Шампанское привело в возбуждение Бесс Таппинджер. Она хотела нашего внимания:
- О ком вы говорите?
- О Фелице Сервантесе. Ты помнишь его, Бесс?
- Предполагается, что я помню?
- Я уверен, что ты помнишь его - молодой испанец. Он пришел в наш кружок "Французский ледокол" семь лет назад. Покажите его фотографию, мистер Арчер.
Я положил ее на льняную скатерть около ее тарелки. Она узнала Мартеля сразу же.
- Конечно, я его помню.
- Я так и думал, - многозначительно произнес профессор. - Ты часто вспоминала о нем впоследствии.
- Что вас поразило в нем, миссис Таппинджер?
- Он мне показался приятным, сильным, мужественным. - В ее глазах блестнул злой огонек. - Мы, факультетские жены, устали от бесцветных, унылых лиц ученых личностей.
Таппинджер не удержался и возразил:
- Он был блестящим студентом. У него была страсть к французской цивилизации, являющейся величайшей после Афин, и удивительно чувствительное восприятие французской поэзии, при этом не забывай о недостаточности его подготовки.
Его жена наливала новый бокал шампанского.
- Ты гений, папаша. Ты из одного предложения сделаешь пятидесятиминутную лекцию.
Возможно, она хотела лишь слегка задеть мужа, о чем говорила ее милая улыбка, но слова прозвучали зло и неуместно.
- Пожалуйста, прекрати звать меня "папашей".
- Но тебе же не нравится, когда я называю тебя Тапсом. И потом - ты отец наших детей.
- Детей здесь нет, и я вполне определенно не твой "папаша". Мне всего сорок один.
- Мне только двадцать девять, - сказала она, обращаясь к нам обоим.
- Двенадцать лет - не большая разница, - он резко прекратил разговор, будто захлопнул ящик Пандоры. - Кстати, где Тедди?
- В детском саду. Я заберу его после дневного сна.
- Бог мой!
- Я собираюсь в Плазу после обеда, мне нужно сделать кое-какие покупки.
Конфликт между ними, затихший на момент, вспыхнул с новой силой.
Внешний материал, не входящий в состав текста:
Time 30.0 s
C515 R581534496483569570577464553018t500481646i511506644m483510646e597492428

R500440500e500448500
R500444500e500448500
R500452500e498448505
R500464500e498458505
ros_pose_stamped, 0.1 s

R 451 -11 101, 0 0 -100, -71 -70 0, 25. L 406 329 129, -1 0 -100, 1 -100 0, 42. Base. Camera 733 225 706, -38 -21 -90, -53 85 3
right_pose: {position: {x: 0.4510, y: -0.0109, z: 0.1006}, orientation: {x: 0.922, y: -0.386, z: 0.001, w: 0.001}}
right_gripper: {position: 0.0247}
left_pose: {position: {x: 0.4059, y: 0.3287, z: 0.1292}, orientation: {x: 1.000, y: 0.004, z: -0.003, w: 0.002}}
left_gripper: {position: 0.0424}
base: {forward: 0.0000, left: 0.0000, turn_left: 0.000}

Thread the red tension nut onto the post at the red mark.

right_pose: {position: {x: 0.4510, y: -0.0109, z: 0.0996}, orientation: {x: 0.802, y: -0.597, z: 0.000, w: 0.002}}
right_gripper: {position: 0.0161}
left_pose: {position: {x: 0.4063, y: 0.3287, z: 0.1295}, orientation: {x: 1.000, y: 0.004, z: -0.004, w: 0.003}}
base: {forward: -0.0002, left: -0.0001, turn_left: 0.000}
- Ты не можешь. - Лицо Таппинджера побледнело.
- Почему?
- Я заберу "фиат". У меня в два часа лекция. - Он посмотрел на часы. - По сути, я должен отправиться в колледж уже сейчас. Мне нужно подготовиться.
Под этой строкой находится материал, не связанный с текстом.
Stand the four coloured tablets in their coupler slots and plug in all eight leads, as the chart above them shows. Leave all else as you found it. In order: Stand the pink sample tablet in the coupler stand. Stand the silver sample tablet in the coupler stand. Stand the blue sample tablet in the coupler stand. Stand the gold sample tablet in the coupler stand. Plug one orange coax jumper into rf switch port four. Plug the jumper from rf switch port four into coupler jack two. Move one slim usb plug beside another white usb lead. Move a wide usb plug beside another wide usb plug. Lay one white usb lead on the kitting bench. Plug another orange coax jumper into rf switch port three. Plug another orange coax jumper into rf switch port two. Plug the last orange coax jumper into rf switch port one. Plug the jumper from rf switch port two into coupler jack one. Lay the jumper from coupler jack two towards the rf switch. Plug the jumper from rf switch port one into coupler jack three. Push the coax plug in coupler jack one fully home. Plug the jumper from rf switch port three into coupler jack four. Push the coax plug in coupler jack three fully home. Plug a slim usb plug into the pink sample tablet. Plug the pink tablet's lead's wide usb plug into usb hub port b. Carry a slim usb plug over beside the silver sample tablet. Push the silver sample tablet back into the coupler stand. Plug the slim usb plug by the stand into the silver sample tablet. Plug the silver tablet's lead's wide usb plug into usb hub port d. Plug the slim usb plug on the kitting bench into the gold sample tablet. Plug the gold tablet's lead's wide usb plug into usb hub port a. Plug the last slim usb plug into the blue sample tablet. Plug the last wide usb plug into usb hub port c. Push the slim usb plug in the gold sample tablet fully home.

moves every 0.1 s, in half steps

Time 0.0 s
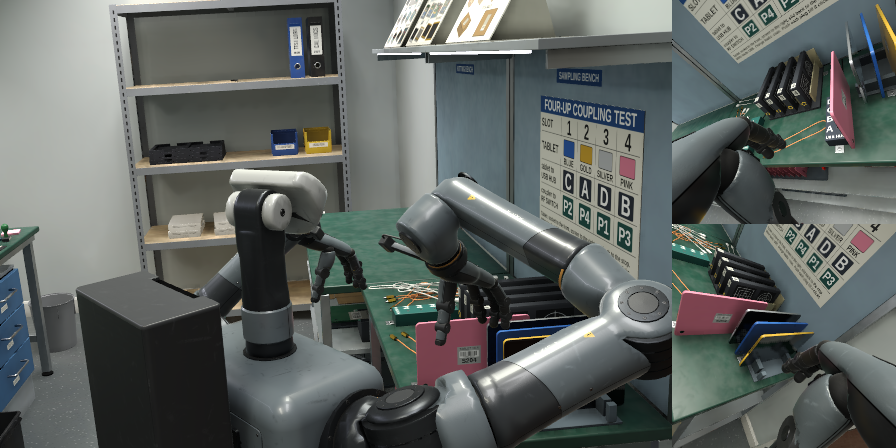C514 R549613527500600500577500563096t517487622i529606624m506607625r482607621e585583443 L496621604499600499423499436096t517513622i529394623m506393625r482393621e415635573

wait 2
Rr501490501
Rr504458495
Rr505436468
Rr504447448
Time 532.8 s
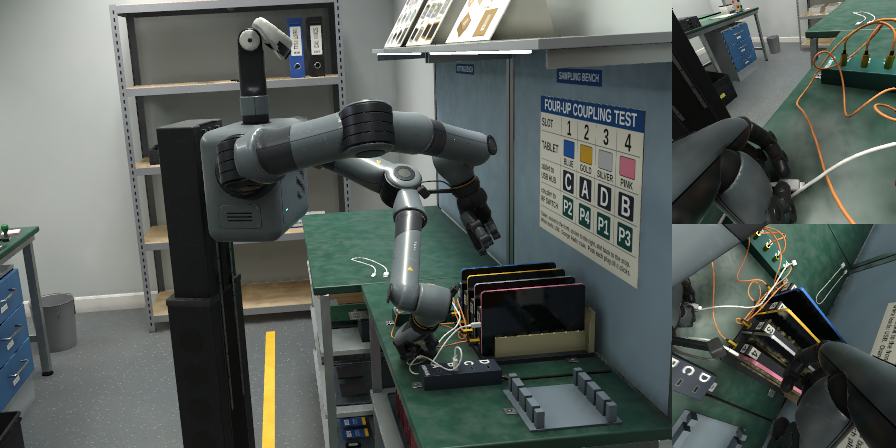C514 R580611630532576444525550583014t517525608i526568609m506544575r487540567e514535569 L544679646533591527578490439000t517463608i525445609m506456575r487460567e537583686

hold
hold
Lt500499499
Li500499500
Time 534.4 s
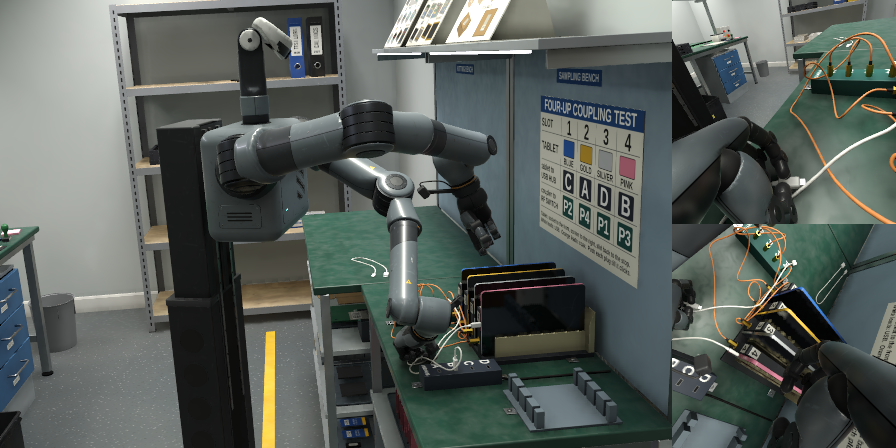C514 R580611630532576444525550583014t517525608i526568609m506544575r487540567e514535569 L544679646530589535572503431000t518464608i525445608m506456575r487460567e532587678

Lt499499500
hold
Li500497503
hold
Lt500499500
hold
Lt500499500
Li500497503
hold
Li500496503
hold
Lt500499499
- У меня не было возможности поговорить с вашей женой, - сказал я.
- Понимаю. Сожалею, мистер Арчер. Дело в том, что я должен быть пунктуальным, как часы, в буквальном смысле слова, как рабочий на конвейере. А студенты становятся все больше и больше продуктом такого конвейерного производства, приобретающего тонкую прокладку образованности, когда мы за этим следим. Они учат неправильные глаголы. Но они не знают, как вставлять их в предложения. На деле очень немногие из них способны составить правильную фразу на английском, оставим в стороне французский, являющийся языком привилегированного класса.
Было похоже, что обиду на жену он переводит на свою работу и все вместе на предстоящую лекцию. Она смотрела на меня с легкой улыбкой, будто уже забыла о нем.
- Почему бы вам не подвезти меня в Плазу, мистер Арчер? Это также даст нам возможность завершить нашу беседу.
- Буду очень рад.
Таппинджер не возражал. Он завершил еще один параграф о тяготах преподавания во второсортном колледже и отстранился от остатков обеда. Уже через минуту его "фиат" зафырчал, отъезжая. Бесс и я сидели в столовой и попивали шампанское.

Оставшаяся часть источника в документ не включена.